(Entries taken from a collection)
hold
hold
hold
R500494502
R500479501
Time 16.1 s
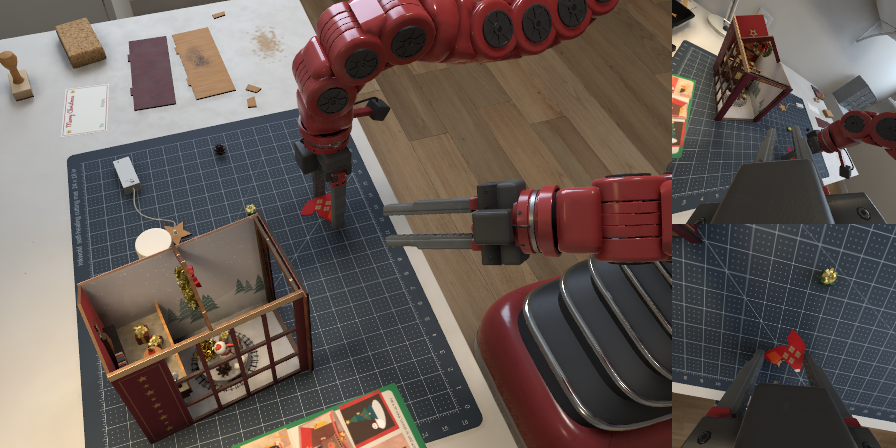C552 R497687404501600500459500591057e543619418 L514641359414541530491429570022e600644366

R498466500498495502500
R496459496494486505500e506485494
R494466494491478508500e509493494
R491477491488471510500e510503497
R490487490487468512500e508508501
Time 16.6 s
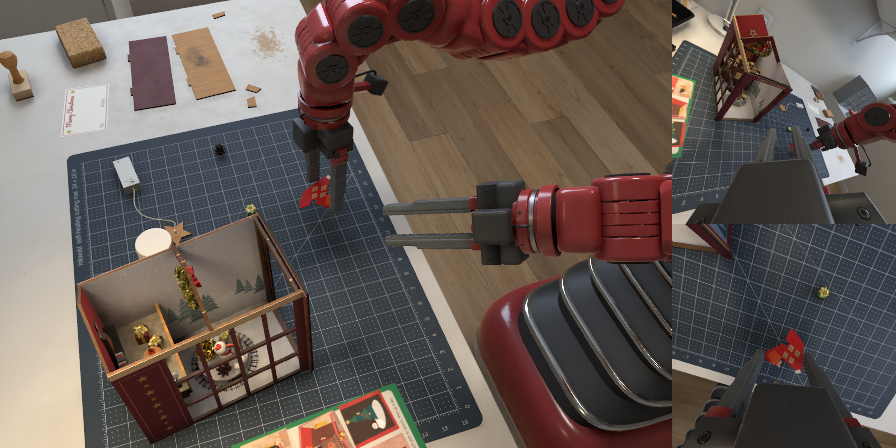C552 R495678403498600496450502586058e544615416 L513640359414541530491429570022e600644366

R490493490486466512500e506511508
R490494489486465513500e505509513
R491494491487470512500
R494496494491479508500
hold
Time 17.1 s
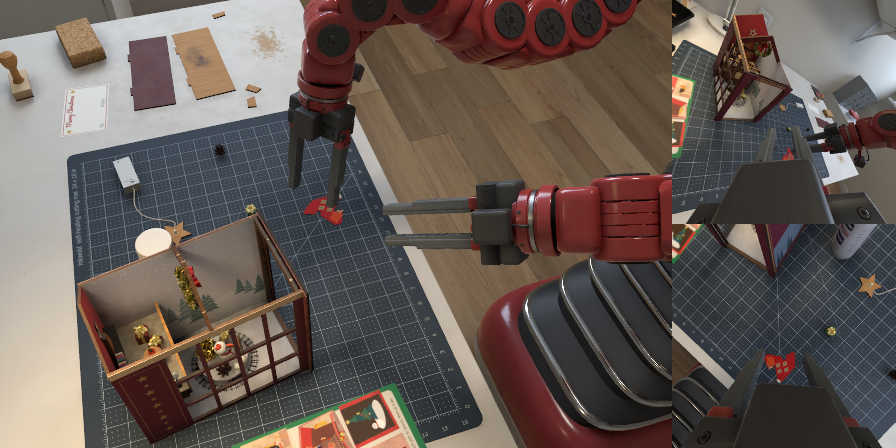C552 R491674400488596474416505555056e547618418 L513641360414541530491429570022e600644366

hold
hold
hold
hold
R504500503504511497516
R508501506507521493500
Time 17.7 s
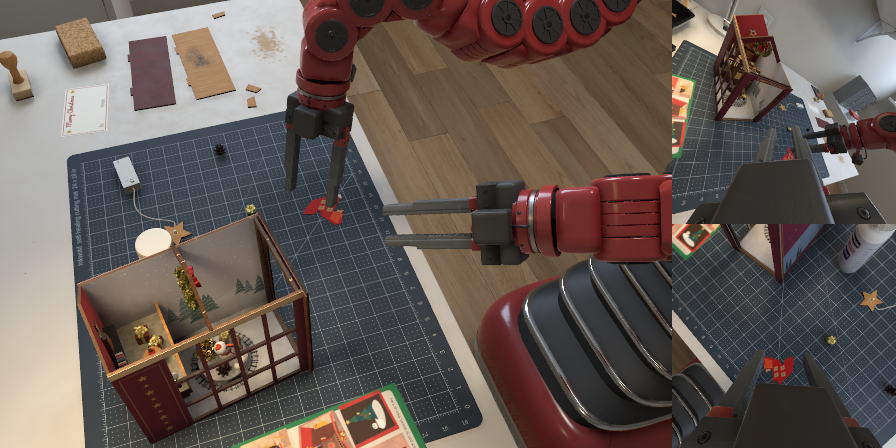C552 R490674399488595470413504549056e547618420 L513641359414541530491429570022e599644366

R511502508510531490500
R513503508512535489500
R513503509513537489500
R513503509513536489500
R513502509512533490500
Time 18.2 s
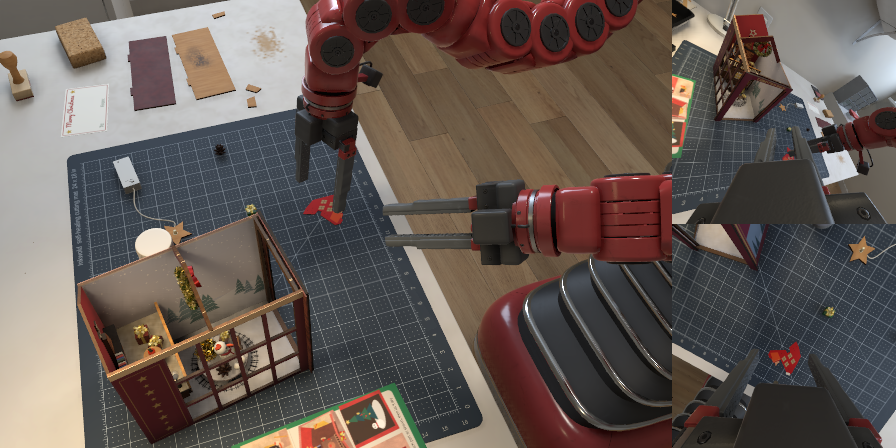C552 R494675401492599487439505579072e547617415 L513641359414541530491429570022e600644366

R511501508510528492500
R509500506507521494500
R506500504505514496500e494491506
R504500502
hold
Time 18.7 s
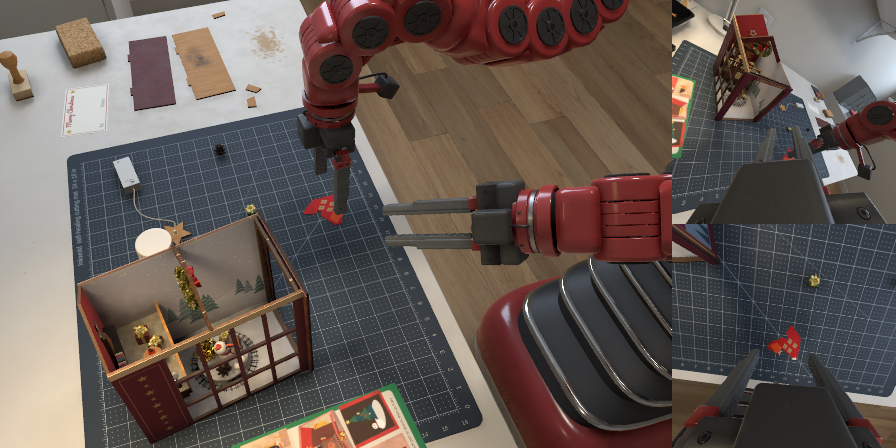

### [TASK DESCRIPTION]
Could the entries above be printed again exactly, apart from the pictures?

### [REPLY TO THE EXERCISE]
hold
hold
hold
R500494502
R500479501
Time 16.1 s
C552 R497687404501600500459500591057e543619418 L514641359414541530491429570022e600644366

R498466500498495502500
R496459496494486505500e506485494
R494466494491478508500e509493494
R491477491488471510500e510503497
R490487490487468512500e508508501
Time 16.6 s
C552 R495678403498600496450502586058e544615416 L513640359414541530491429570022e600644366

R490493490486466512500e506511508
R490494489486465513500e505509513
R491494491487470512500
R494496494491479508500
hold
Time 17.1 s
C552 R491674400488596474416505555056e547618418 L513641360414541530491429570022e600644366

hold
hold
hold
hold
R504500503504511497516
R508501506507521493500
Time 17.7 s
C552 R490674399488595470413504549056e547618420 L513641359414541530491429570022e599644366

R511502508510531490500
R513503508512535489500
R513503509513537489500
R513503509513536489500
R513502509512533490500
Time 18.2 s
C552 R494675401492599487439505579072e547617415 L513641359414541530491429570022e600644366

R511501508510528492500
R509500506507521494500
R506500504505514496500e494491506
R504500502
hold
Time 18.7 s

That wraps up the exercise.